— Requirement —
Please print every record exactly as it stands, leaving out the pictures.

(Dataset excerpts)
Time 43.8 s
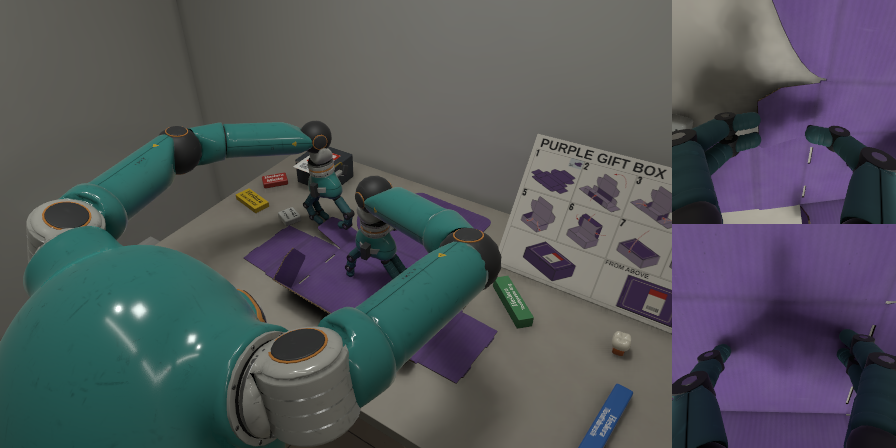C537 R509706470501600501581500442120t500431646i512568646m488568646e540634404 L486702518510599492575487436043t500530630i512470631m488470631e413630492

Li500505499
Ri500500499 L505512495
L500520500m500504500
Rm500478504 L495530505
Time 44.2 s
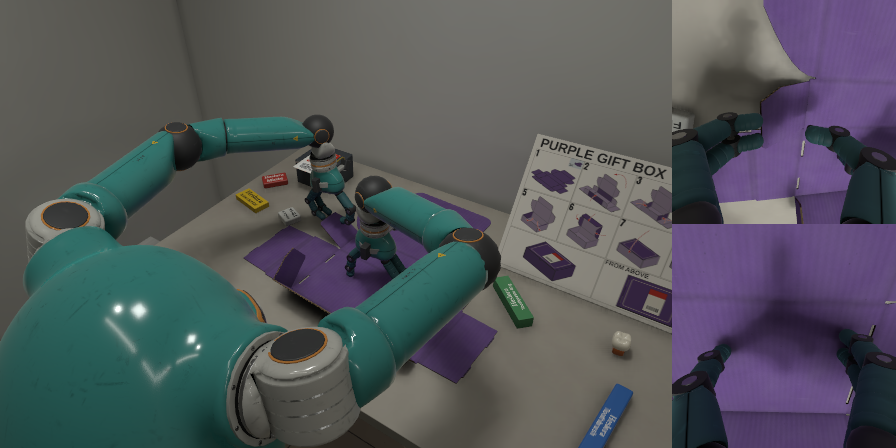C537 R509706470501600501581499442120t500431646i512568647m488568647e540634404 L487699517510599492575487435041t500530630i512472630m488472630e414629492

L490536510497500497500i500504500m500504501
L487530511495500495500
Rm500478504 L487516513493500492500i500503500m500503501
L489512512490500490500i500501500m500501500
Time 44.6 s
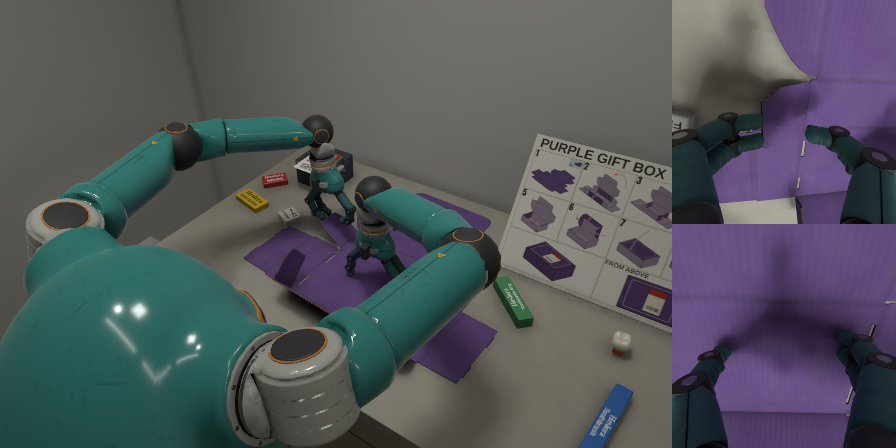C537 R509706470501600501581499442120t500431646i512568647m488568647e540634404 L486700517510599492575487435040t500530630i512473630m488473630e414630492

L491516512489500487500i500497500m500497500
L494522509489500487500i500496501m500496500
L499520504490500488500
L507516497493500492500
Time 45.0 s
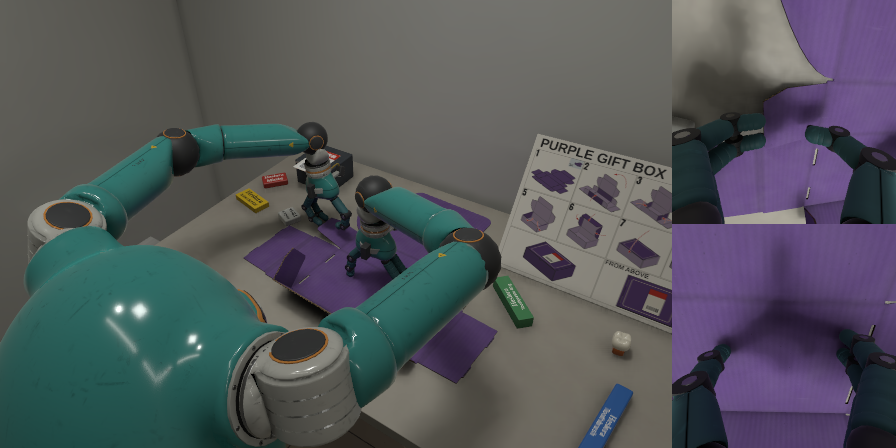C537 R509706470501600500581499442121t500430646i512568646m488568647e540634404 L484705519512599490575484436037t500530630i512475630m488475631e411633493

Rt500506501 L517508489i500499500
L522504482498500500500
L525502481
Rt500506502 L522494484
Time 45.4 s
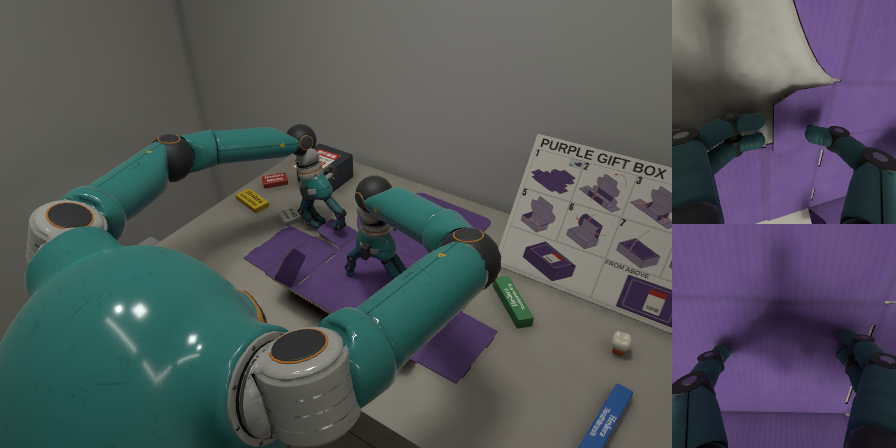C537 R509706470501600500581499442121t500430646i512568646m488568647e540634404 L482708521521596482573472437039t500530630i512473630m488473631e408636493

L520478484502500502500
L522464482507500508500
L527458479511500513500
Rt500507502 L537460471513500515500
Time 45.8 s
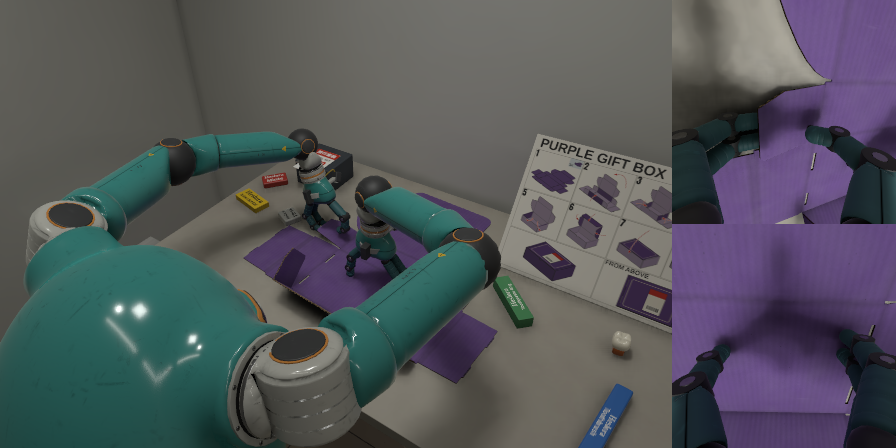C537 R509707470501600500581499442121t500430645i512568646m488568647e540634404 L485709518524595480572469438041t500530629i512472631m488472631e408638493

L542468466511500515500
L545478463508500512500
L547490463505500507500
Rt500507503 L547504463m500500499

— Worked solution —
Time 43.8 s
C537 R509706470501600501581500442120t500431646i512568646m488568646e540634404 L486702518510599492575487436043t500530630i512470631m488470631e413630492

Li500505499
Ri500500499 L505512495
L500520500m500504500
Rm500478504 L495530505
Time 44.2 s
C537 R509706470501600501581499442120t500431646i512568647m488568647e540634404 L487699517510599492575487435041t500530630i512472630m488472630e414629492

L490536510497500497500i500504500m500504501
L487530511495500495500
Rm500478504 L487516513493500492500i500503500m500503501
L489512512490500490500i500501500m500501500
Time 44.6 s
C537 R509706470501600501581499442120t500431646i512568647m488568647e540634404 L486700517510599492575487435040t500530630i512473630m488473630e414630492

L491516512489500487500i500497500m500497500
L494522509489500487500i500496501m500496500
L499520504490500488500
L507516497493500492500
Time 45.0 s
C537 R509706470501600500581499442121t500430646i512568646m488568647e540634404 L484705519512599490575484436037t500530630i512475630m488475631e411633493

Rt500506501 L517508489i500499500
L522504482498500500500
L525502481
Rt500506502 L522494484
Time 45.4 s
C537 R509706470501600500581499442121t500430646i512568646m488568647e540634404 L482708521521596482573472437039t500530630i512473630m488473631e408636493

L520478484502500502500
L522464482507500508500
L527458479511500513500
Rt500507502 L537460471513500515500
Time 45.8 s
C537 R509707470501600500581499442121t500430645i512568646m488568647e540634404 L485709518524595480572469438041t500530629i512472631m488472631e408638493

L542468466511500515500
L545478463508500512500
L547490463505500507500
Rt500507503 L547504463m500500499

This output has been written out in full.